If a person doesn’t develop healthy approaches to handle their guilt, perhaps
with the help of a mental health therapist, guilt can impact a person’s overall
health long-term. In some cases, addressing lingering guilt can require
experimenting with numerous approaches.
The Effects on the Victim
Kids are durable, but
trauma (whether physical, emotional or mental) can certainly affect a person
long-term. Someone who was bullied can experience a plethora of long-term
effects, including:
·
Poor leadership skills. Leadership isn’t something you can master, and
even perceived great leaders are always changing, growing and evolving.

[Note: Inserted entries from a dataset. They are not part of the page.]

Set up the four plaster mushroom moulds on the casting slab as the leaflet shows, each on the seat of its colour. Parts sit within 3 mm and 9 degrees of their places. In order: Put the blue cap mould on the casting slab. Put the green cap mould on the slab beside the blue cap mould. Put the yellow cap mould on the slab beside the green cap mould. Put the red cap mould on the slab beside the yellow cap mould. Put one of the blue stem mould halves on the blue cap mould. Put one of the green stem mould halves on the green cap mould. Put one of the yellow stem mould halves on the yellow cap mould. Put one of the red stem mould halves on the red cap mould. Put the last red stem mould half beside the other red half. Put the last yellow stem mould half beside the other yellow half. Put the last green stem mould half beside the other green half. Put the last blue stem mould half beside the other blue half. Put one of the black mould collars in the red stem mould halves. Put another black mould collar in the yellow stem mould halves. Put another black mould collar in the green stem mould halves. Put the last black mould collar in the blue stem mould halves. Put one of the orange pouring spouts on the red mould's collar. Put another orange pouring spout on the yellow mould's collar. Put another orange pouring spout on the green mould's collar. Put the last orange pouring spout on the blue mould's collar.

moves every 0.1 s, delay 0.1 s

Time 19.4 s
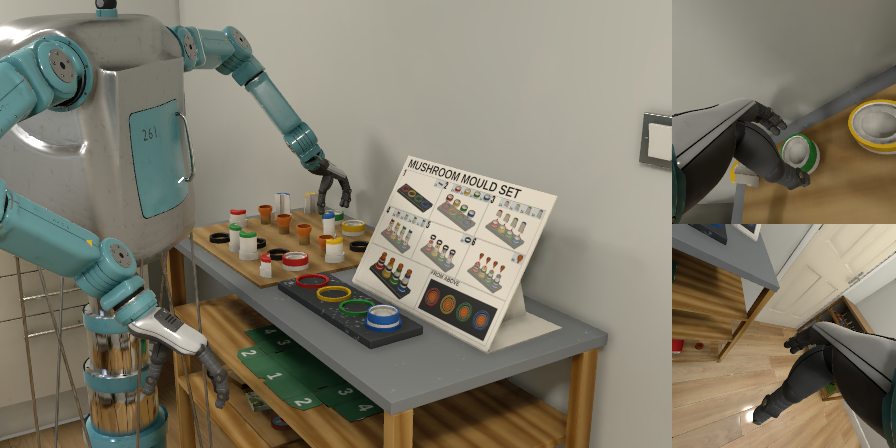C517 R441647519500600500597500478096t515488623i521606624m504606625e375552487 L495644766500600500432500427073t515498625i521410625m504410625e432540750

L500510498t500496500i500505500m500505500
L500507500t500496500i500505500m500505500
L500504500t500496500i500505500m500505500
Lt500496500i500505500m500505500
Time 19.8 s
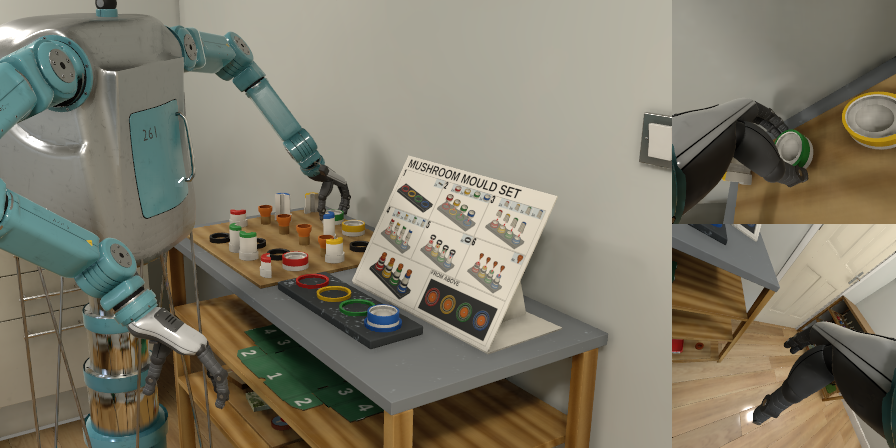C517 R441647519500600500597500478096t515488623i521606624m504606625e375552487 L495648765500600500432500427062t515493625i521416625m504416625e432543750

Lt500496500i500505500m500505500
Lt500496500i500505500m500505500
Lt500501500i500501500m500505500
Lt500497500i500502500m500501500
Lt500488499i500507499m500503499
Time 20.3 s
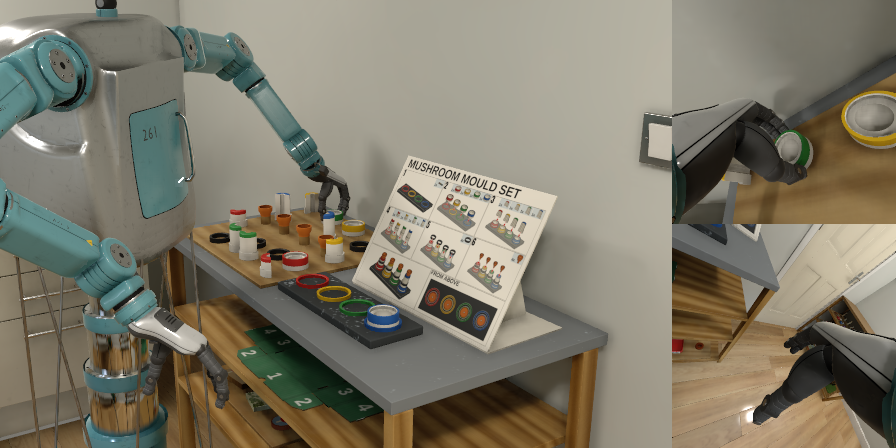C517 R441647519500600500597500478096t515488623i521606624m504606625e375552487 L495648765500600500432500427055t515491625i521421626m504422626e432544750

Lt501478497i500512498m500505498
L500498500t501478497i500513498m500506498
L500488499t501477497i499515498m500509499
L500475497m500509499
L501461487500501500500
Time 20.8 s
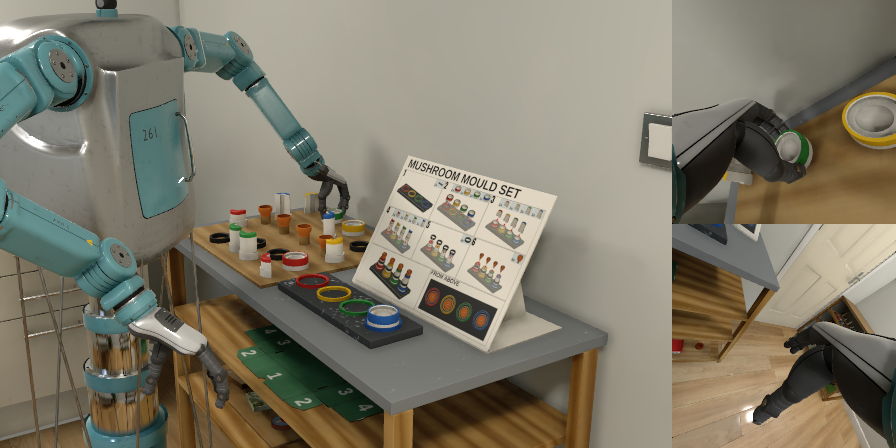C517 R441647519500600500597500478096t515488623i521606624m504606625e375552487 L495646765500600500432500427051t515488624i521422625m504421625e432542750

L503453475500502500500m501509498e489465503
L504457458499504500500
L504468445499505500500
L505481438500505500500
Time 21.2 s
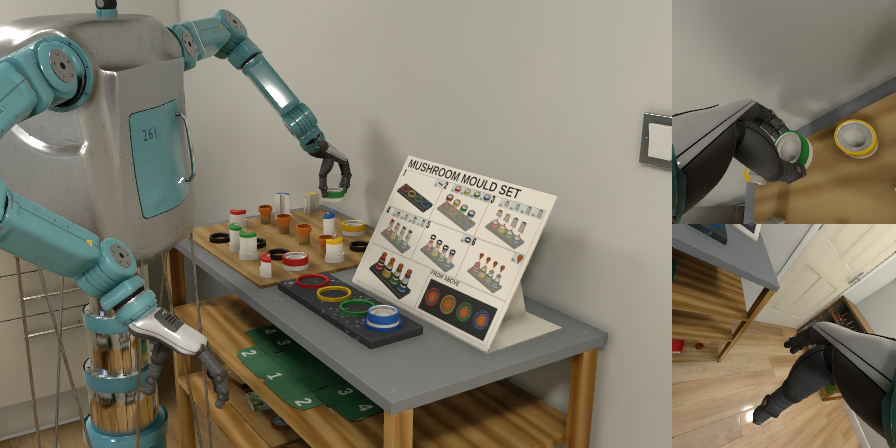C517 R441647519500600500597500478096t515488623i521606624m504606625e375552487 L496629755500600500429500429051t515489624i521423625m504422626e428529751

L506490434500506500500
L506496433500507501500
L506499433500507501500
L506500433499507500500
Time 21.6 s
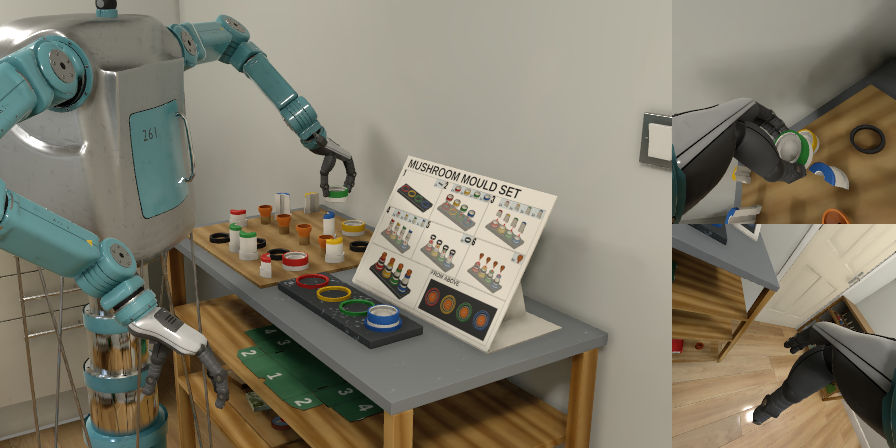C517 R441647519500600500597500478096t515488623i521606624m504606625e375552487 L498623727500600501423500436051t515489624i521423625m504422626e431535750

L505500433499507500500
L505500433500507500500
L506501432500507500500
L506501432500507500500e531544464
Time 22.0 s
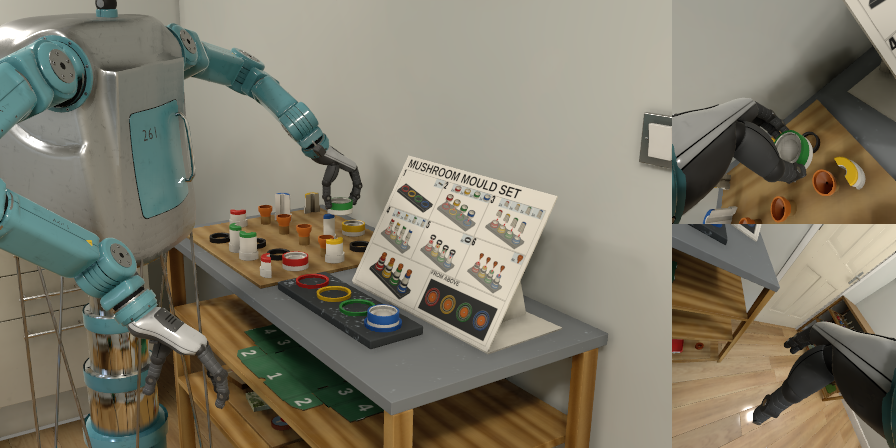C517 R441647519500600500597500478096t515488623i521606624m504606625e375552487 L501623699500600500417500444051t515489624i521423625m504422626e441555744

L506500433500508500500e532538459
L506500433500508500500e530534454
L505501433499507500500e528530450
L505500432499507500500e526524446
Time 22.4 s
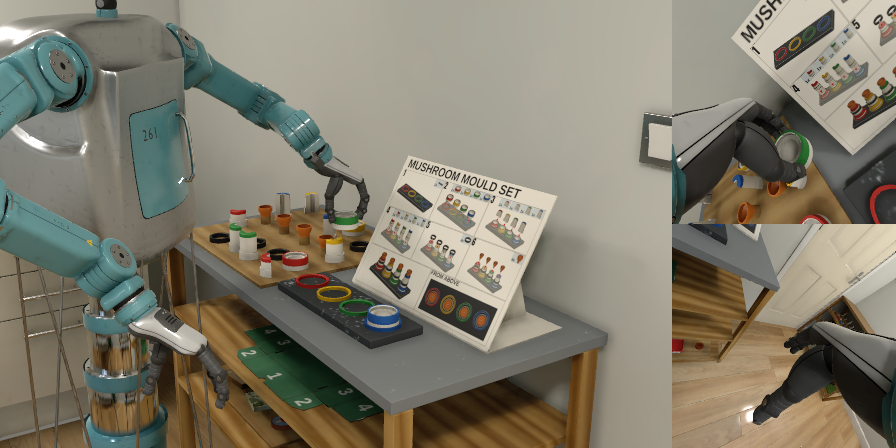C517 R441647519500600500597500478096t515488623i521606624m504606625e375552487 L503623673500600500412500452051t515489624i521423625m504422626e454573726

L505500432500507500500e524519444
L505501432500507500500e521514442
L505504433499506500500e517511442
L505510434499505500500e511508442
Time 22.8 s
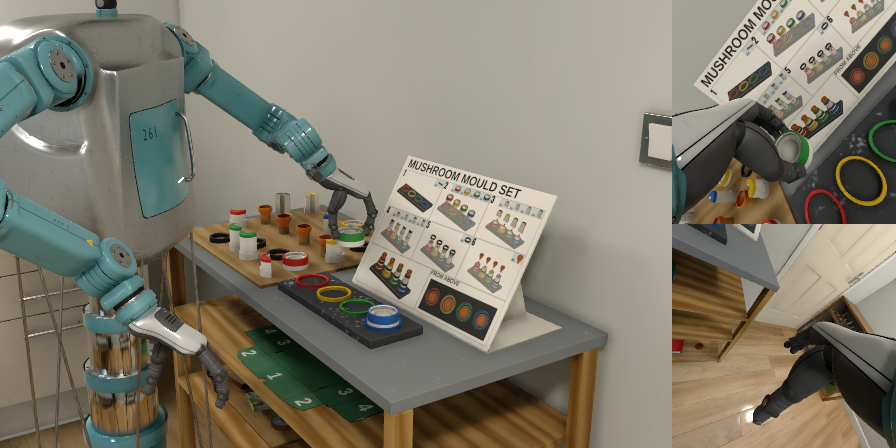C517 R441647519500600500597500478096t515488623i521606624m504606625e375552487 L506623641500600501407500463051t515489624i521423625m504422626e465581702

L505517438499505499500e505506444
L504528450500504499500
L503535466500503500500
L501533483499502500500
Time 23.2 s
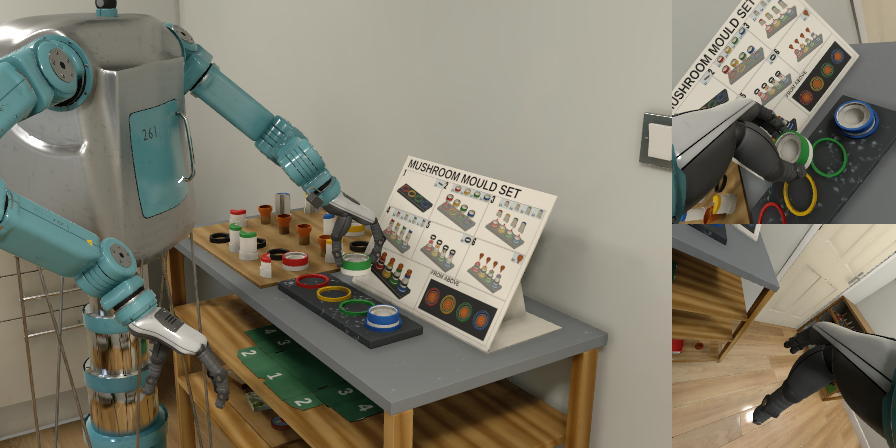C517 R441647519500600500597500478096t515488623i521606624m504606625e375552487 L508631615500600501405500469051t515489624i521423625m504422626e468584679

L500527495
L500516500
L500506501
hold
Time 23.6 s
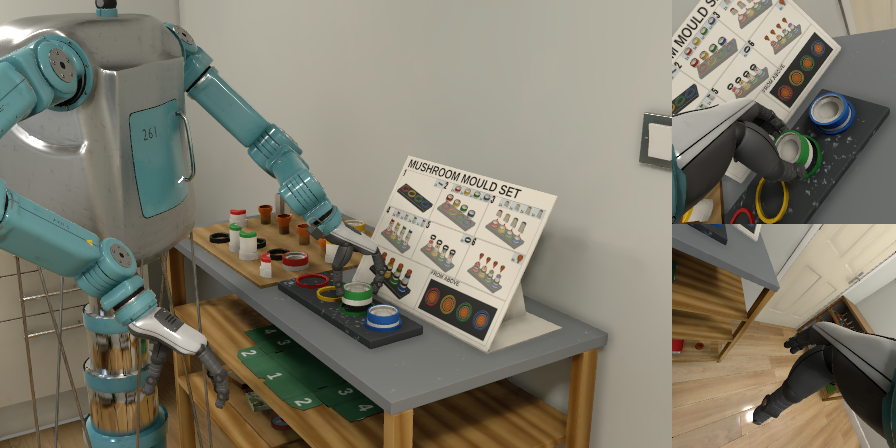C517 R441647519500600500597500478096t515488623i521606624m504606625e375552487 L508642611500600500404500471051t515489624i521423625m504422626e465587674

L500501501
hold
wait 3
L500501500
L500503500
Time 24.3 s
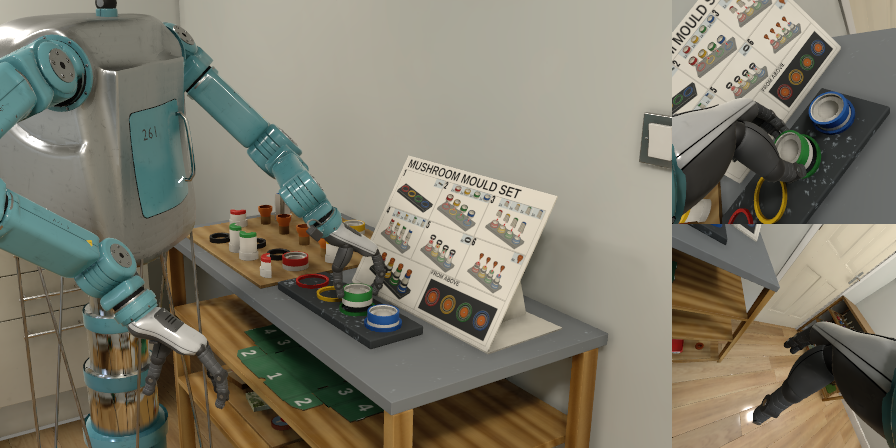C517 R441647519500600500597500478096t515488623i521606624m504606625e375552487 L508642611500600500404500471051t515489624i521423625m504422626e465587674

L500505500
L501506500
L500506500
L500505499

However, the blow to a person’s self-esteem from bullying can prevent them from
pursuing managerial and leadership positions they might want or otherwise be
well-suited for. Bullying can potentially harm a person’s professional success
for years.
·
Lack of advocating for oneself. Somewhat aligned with poor leadership skills, victims
might not have the capacity to advocate for themselves professionally or
personally due to bullying. Lacking self-love, self-confidence, and the tools
necessary for self-advocacy can keep a person from success and leverage in
every aspect of their life.
·
Avoiding confrontation to a severe degree. Victims can often confuse healthy confrontation and conflict resolution with bullying. It’s normal to avoid any confrontation
when a victim might relate it to getting bullied. A popular tip for victims is
to ignore their bullies to decrease interest. This sometimes work in schoolyard
settings, but ignoring conflict that needs to be addressed won’t do a victim any
favors as an adult. Knowing when to confront and when to walk away is a life
skill victims can struggle with.
·
Substance abuse. Like bullies, victims may be more likely to
self-soothe with substances. Whether they call it “taking the edge off” or use
substances as a tool for false courage, it’s an easy trap to fall into.
Oftentimes, victims might start experimenting with substances in their teenage
years, veering into abuse. This can set them up for a lifetime of substance
abuse challenges.
·
Eating disorders. From restriction via anorexia to binge eating
disorder (BED), eating disorders stem from several factors, including genetic.
However, control is a common aspect of most types of eating disorders and
naturally attractive to victims who felt they lacked control with bullies.
Eating disorders are the deadliest mental disorder and the most under-diagnosed
and under-insured. Like alcoholism, eating disorders are a lifelong disorder
that can be managed, but not cured.
Fortunately, bullying is increasingly
becoming a serious issue, and many schools have adopted a zero-tolerance
policy. However, bullying isn’t restricted to only children or schools.
Children may be bullied at home or in other non-school environments, and it
doesn’t necessarily end in adulthood. Understanding the long-term impact of
bullying on both sides of the fence is key to dismantling it within society.
Very serious but important post. Everyone should probably give something like this a read.